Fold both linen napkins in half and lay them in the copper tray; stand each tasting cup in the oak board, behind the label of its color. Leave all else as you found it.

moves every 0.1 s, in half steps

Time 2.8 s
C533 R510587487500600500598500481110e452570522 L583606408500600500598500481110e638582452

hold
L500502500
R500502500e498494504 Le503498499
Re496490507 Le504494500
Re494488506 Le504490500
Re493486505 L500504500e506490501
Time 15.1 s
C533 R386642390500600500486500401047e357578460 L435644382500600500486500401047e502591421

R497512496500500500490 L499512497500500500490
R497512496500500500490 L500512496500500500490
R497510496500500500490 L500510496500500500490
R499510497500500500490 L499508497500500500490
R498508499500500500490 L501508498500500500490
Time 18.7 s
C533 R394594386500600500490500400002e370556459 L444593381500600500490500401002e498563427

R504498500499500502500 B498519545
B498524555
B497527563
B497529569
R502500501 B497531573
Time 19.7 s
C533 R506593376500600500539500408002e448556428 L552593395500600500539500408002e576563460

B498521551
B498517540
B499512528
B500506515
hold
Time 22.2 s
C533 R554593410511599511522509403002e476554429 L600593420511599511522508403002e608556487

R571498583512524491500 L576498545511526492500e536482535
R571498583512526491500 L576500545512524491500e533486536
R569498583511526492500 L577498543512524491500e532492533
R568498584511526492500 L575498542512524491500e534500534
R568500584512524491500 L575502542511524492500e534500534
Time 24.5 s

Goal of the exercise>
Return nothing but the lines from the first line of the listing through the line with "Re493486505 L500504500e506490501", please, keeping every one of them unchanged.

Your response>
Fold both linen napkins in half and lay them in the copper tray; stand each tasting cup in the oak board, behind the label of its color. Leave all else as you found it.

moves every 0.1 s, in half steps

Time 2.8 s
C533 R510587487500600500598500481110e452570522 L583606408500600500598500481110e638582452

hold
L500502500
R500502500e498494504 Le503498499
Re496490507 Le504494500
Re494488506 Le504490500
Re493486505 L500504500e506490501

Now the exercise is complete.